慧が真人を好きになればなるほど、その姿が理人に重なってしまう。
純粋に真人だけを見ることができない後ろめたさに、慧は真人からの電話に出られなくなっていた。
「何か理由があるよね。俺に言ってない理由が」
真人は、滅多に吸わない煙草を取り出した。いらいらすると吸う、と慧に明かしたのは、初めて会った時だった。慧は真人の本心をかいま見て、緊張が増した。
「・・・言えません」
真人は煙草の煙を横に向いて吐き出した。真顔で、慧に言った。
「別れ話しようと思って、ここに来たの?」
「ち・・・違います!」
「そもそも、慧は・・・俺が好きなの?」
「好きですよ!言ったじゃないですか、この間・・・」
「ベッドの上でそう言われたっきり2週間放置されるなんて、思いも寄らなかったけどね。信じられなくなると思うけど、普通」
「好きなんですよ・・・好きだから・・・こんなことに・・・」
慧は煙草をくわえる真人の整った顔をまっすぐ見た。理不尽な態度を取られても、こうやって会いに来て理由を聞きにくる真人の誠実さに、慧はさらに気持ちを捕まれていた。
エレベーターの中で、冷たい態度で慧を突き放し、黒瀬との関係を匂わせてきた理人とは対照的だった。
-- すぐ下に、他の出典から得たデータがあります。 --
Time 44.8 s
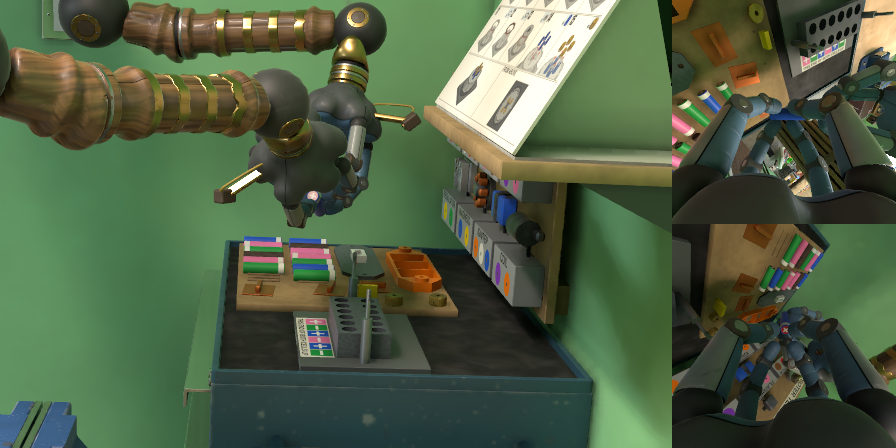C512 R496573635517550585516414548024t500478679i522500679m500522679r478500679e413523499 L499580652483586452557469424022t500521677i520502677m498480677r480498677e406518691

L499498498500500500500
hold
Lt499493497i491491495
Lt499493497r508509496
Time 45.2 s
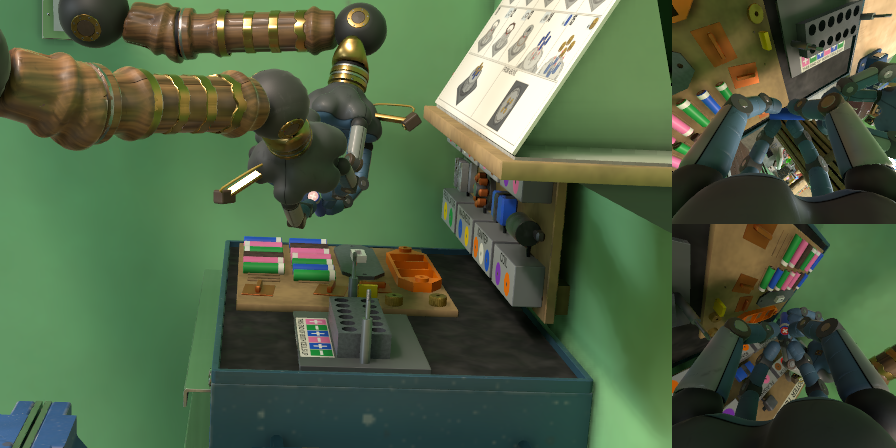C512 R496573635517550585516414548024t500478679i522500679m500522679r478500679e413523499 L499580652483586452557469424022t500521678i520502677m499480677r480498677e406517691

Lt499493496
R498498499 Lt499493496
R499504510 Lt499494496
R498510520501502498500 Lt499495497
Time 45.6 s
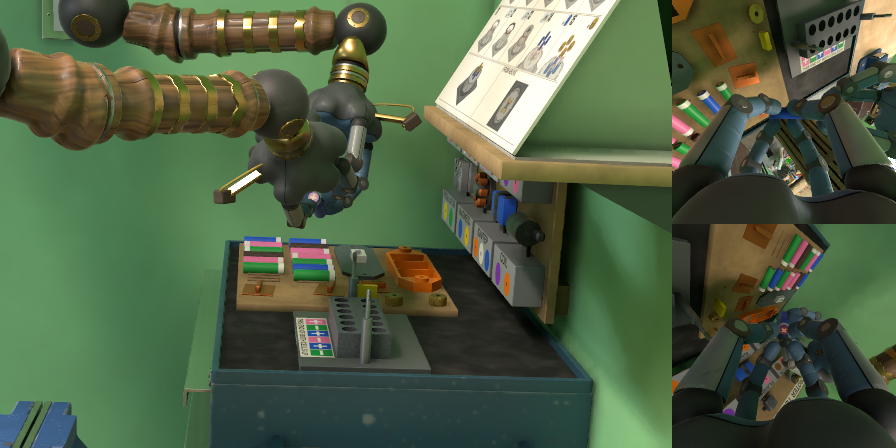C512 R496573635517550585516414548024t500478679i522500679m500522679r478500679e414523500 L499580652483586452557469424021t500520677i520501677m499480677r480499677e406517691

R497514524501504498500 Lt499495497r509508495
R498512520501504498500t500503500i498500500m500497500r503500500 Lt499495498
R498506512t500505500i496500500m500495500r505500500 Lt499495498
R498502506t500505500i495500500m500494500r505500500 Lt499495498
(嫌われてもいい・・・本心を言わないと、もう・・・だめだ)
「真人さん、俺は・・・最低なんです」
「・・・何が?」
何が、と言った声のトーンが、理人と全く同じで慧は心臓を捕まれた気がした。
「長谷川理人さんは・・・真人さんのご家族ですよね」
真人が煙草の灰を灰皿に落とした姿勢のまま、慧の瞳を見つめた。
「理人を・・・知ってるのか」
「・・・職場の先輩です」
「職場・・・」
「T大付属病院の薬剤部です」
真人の表情が次第に険しくなる。慧は声が震えそうになるのを必死に抑えて言った。
「真人さんに初めて会ったとき・・・理人さんにあまりにも似ていて・・・」
「それで俺を見てた?」
「・・・はい」
「慧は・・・理人が好きなの」
「・・・っさ、最初は、好きっていうか、一目惚れで・・・っ、でも今は違って・・・俺は真人さんのことが・・・っ」
真人は焦る慧を、無表情で見ていた。煙草をゆっくり口元に運び、煙を吸い込んだ。吐き出した煙は、二人の間でゆらゆらといつまでも漂っていた。
「理人は・・・双子の弟で」
いつもよりずっと低い声で、真人は話し出した。
「訳あって15の時に離れてから、今まで全く消息も知らなかった。まさか慧の同僚だったなんて、ひどい偶然だな・・・何で言ってくれなかったのかって思うけど・・・まあ、慧としては言いづらいよね」
「・・・・・・」
「慧」
「・・・っはい」
「正直に言って欲しいんだけど」
「はい・・・」
「俺は・・・理人の代わり?」
慧の目に移った真人は、今までの険しさはどこかへ隠れ、悲しそうな瞳をしていた。慧は胸が締め付けられた。
「違いますっ・・・!」
「でも、俺を避けてた理由が理人なら・・・どこかで俺と理人を重ねて見てたんじゃないの?」
「・・・正直、最初は重なりました・・・だけど、俺は今、真人さんのことだけが・・・」
好きです、といいかけた慧は、窓の外に視線を向けた真人に釘付けになった。窓ガラスに移る真人の顔が反転し、向こう側の誰かと向かい合っているように見えた。その横顔はまるで、理人と向かい合わせで話しているようだった。真人の瞳は、目の前に座った慧のことすら忘れていると思えるほど、遠くを見ていた。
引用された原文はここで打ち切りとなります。